Comment by olooney

1 day ago

I found a neat way to do high-quality "semantic soft joins" using embedding vectors[1] and the Hungarian algorithm[2] and I'm turning it into an open source Python package:

https://github.com/olooney/jellyjoin

It hits a sweet spot by being easier to use than record linkage[3][4] while still giving really good matches, so I think there's something there that might gain traction.

[1]: https://platform.openai.com/docs/guides/embeddings

[2]: https://en.wikipedia.org/wiki/Hungarian_algorithm

[3]: https://en.wikipedia.org/wiki/Record_linkage

[4]: https://recordlinkage.readthedocs.io/en/latest/

I love this as someone who used to work on max-weight matchings and now works on LLMs :)

Very neat.
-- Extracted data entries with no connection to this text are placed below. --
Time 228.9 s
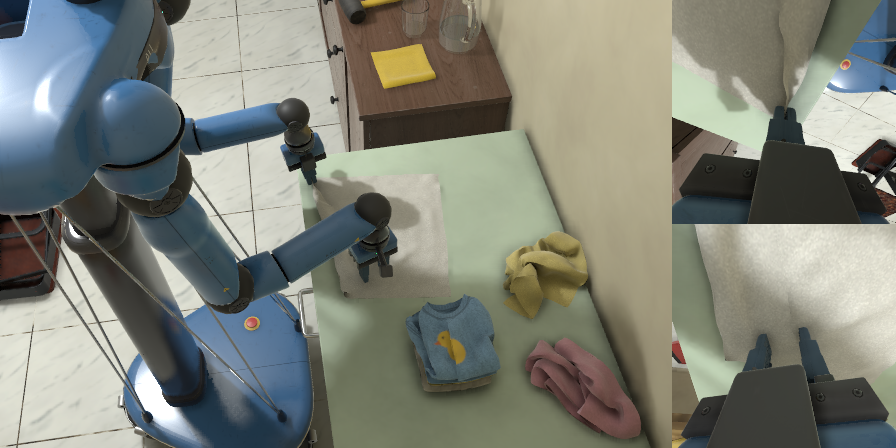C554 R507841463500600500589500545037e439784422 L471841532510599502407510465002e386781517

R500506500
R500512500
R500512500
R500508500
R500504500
As a heavy user of recordlinkage, this is definitely on my radar.

Cool project!

I see you saved a spot to show how to use it with an alternative embedding model. It would be nice to be able to use the library without an OpenAI api key. Might even make sense to vendor a basic open source model in your package so it can work out of the box without remote dependencies.
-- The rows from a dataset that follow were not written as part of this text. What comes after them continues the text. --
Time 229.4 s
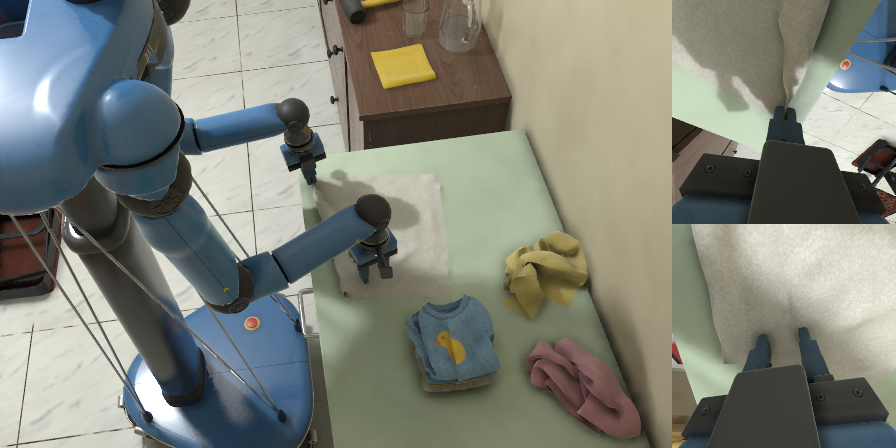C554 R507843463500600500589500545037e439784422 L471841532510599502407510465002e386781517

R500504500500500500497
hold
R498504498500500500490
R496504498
  • Yes, I'm planning out-of-the-box support for nomic[1] which can run in-process, and ollama which runs as a local server and supports many free embedding models[2].
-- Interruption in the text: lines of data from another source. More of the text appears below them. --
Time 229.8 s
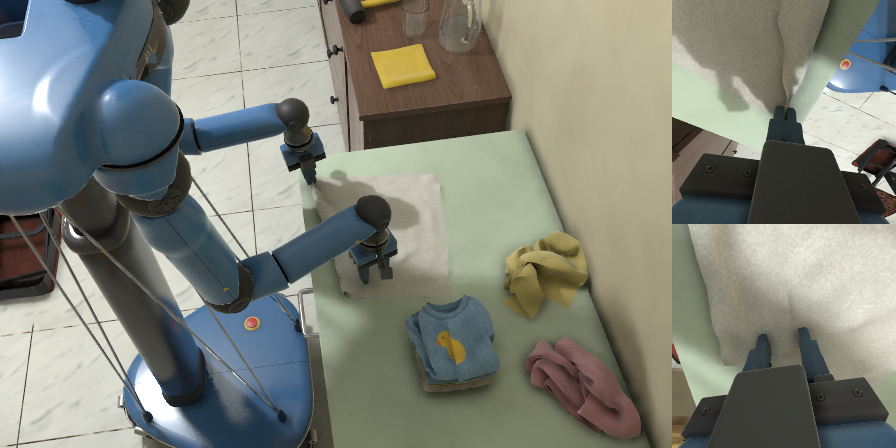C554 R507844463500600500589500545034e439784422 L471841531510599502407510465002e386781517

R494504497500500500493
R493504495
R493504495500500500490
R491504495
    [1]: https://www.nomic.ai/blog/posts/nomic-embed-text-v1

    [2]: https://ollama.com/search?c=embedding

    • Project is super cool.

      If you're adding more LLM integration, a cool feature might be sending the results of allow_many="left" off to an LLM completions API that supports structured outputs. Eg imagine N_left=1e5 and N_right=1e5 but they are different datasets. You could use jellyjoin to identify the top ~5 candidates in right for each left, reducing candidate matches from 1e10 to 5e5. Then you ship the 5e5 off to an LLM for final scoring/matching.